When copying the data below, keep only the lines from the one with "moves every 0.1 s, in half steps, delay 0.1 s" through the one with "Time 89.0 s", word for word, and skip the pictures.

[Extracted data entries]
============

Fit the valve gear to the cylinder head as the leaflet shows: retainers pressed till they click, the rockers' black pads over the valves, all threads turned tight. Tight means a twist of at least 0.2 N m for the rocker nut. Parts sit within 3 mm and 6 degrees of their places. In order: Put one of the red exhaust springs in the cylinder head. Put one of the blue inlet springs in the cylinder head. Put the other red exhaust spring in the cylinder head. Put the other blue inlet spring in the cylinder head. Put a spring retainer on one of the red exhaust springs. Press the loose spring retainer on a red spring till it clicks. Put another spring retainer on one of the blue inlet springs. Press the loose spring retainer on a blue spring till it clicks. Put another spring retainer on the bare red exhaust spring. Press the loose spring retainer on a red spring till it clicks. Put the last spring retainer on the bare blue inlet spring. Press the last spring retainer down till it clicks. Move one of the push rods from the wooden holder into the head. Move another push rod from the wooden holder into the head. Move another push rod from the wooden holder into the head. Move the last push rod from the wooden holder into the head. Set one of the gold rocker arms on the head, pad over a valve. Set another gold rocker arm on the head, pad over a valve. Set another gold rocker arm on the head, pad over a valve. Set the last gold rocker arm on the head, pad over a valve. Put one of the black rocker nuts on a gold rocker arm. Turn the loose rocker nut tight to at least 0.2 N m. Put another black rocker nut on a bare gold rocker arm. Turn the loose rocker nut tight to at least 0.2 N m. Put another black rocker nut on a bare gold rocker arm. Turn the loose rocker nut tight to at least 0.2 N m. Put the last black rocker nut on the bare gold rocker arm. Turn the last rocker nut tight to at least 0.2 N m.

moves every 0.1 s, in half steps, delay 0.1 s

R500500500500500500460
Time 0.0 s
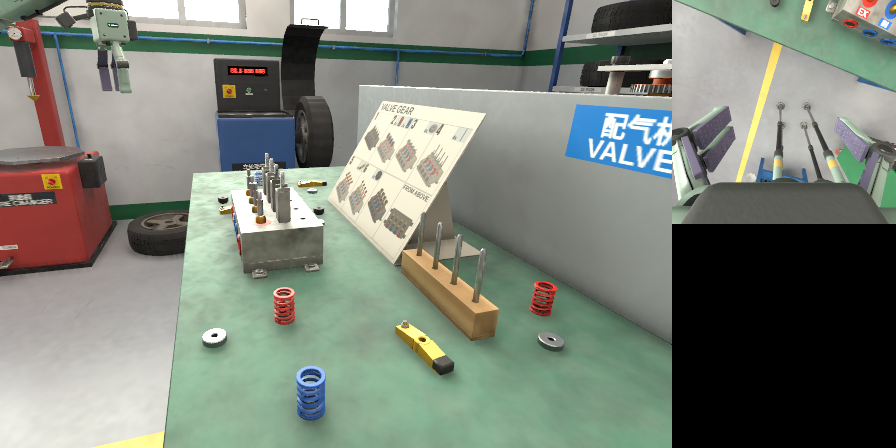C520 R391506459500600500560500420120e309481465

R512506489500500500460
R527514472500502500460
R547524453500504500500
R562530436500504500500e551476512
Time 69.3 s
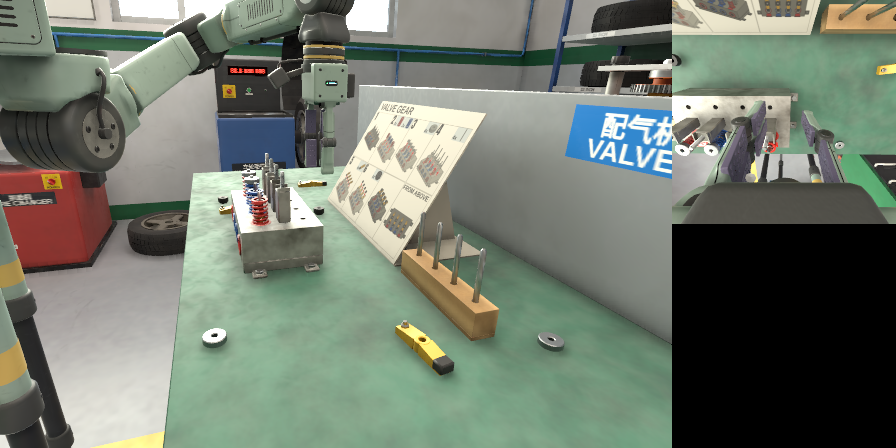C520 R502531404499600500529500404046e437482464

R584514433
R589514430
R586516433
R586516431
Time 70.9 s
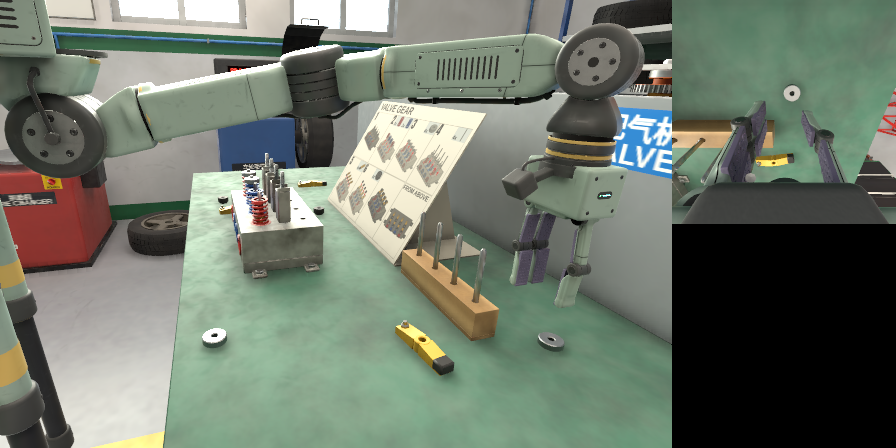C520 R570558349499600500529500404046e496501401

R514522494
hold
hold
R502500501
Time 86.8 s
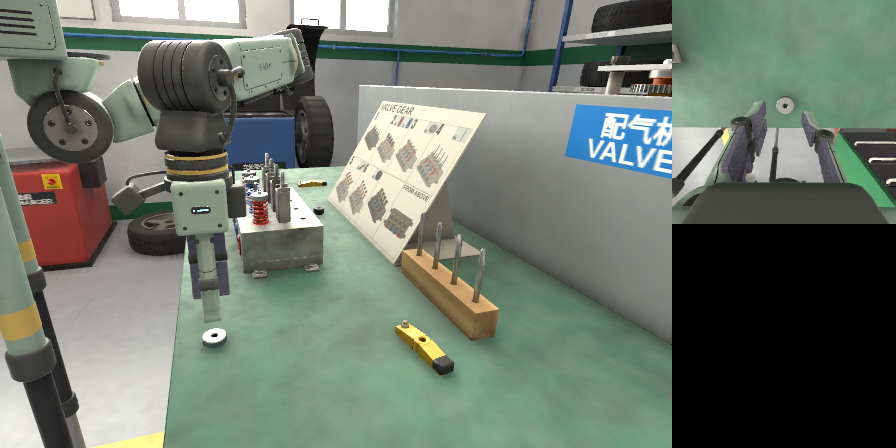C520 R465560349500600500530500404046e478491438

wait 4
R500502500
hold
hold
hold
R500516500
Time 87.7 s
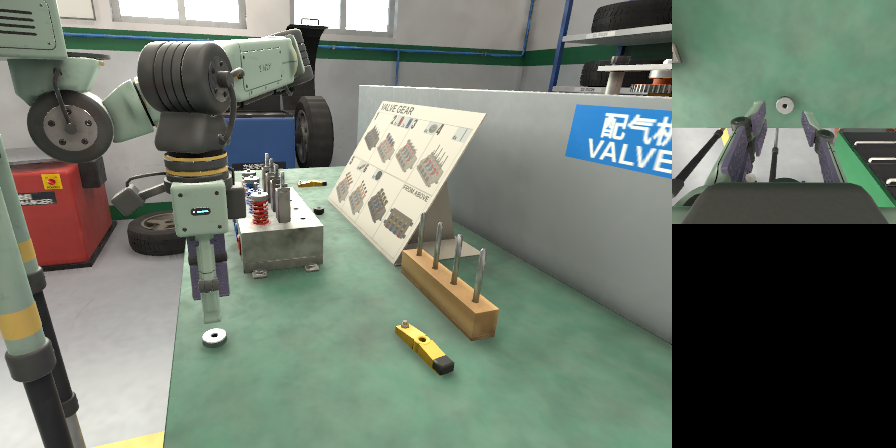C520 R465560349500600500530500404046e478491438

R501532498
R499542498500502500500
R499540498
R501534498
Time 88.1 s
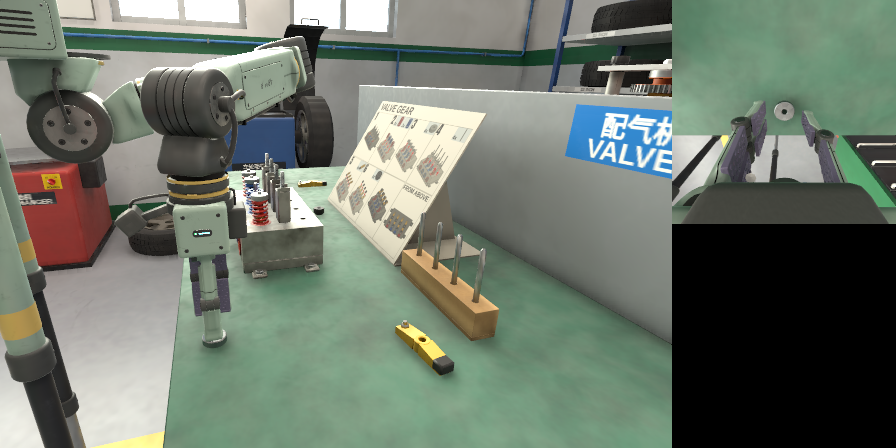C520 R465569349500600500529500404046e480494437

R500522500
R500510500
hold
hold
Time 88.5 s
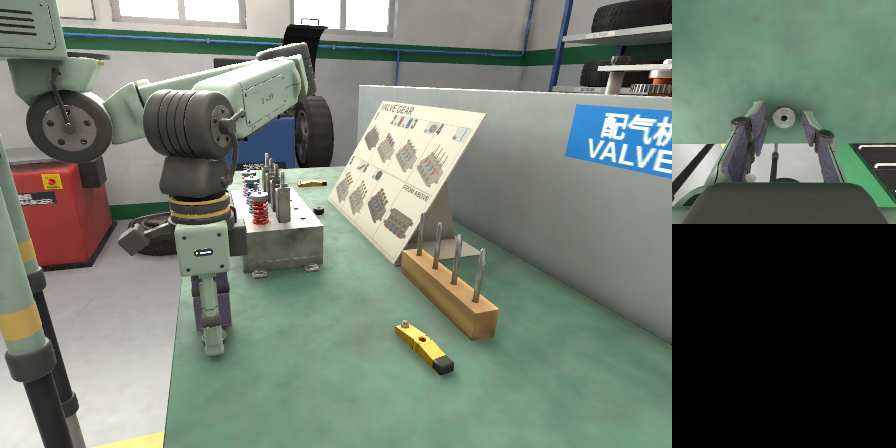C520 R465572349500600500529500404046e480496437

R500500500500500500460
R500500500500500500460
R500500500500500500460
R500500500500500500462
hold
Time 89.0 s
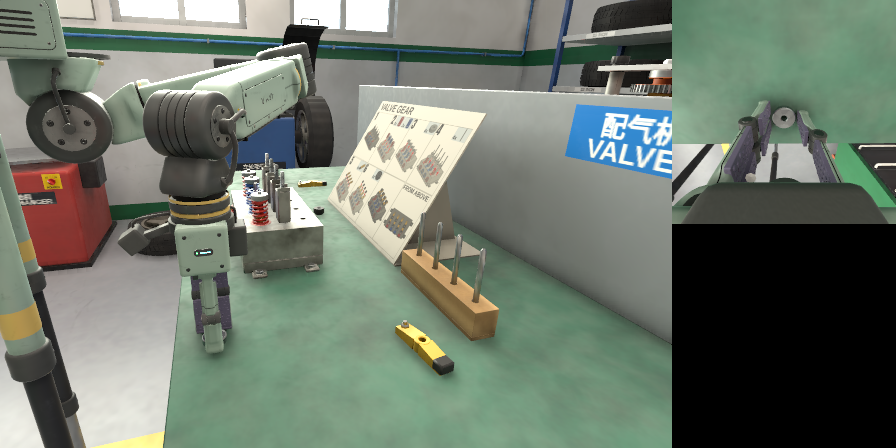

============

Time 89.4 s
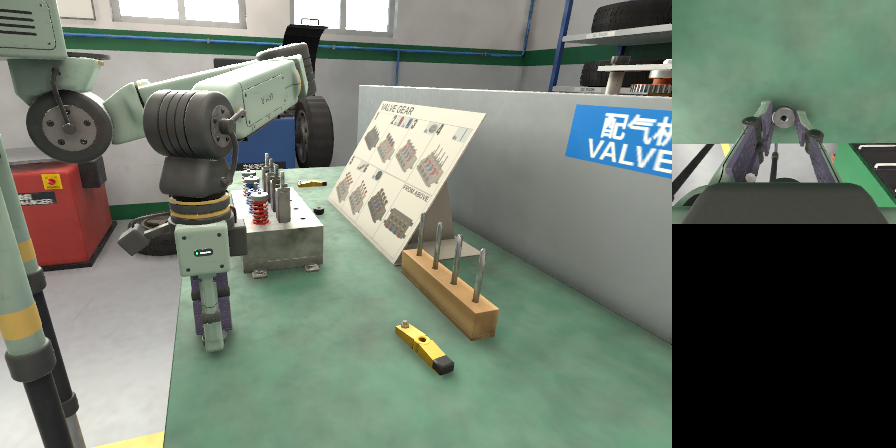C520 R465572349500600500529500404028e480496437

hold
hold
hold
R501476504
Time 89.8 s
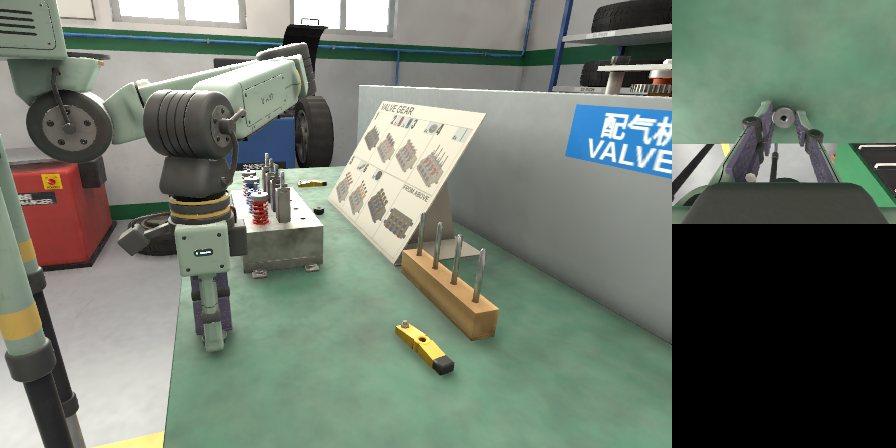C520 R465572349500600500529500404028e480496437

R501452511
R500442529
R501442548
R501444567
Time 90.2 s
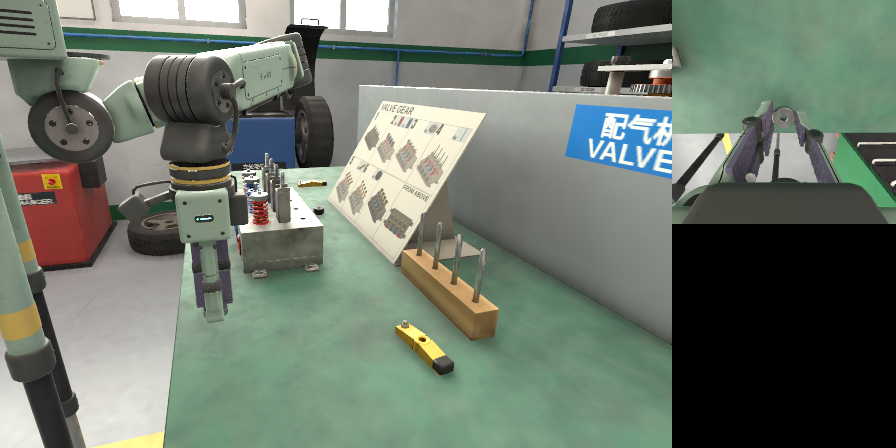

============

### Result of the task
moves every 0.1 s, in half steps, delay 0.1 s

R500500500500500500460
Time 0.0 s
C520 R391506459500600500560500420120e309481465

R512506489500500500460
R527514472500502500460
R547524453500504500500
R562530436500504500500e551476512
Time 69.3 s
C520 R502531404499600500529500404046e437482464

R584514433
R589514430
R586516433
R586516431
Time 70.9 s
C520 R570558349499600500529500404046e496501401

R514522494
hold
hold
R502500501
Time 86.8 s
C520 R465560349500600500530500404046e478491438

wait 4
R500502500
hold
hold
hold
R500516500
Time 87.7 s
C520 R465560349500600500530500404046e478491438

R501532498
R499542498500502500500
R499540498
R501534498
Time 88.1 s
C520 R465569349500600500529500404046e480494437

R500522500
R500510500
hold
hold
Time 88.5 s
C520 R465572349500600500529500404046e480496437

R500500500500500500460
R500500500500500500460
R500500500500500500460
R500500500500500500462
hold
Time 89.0 s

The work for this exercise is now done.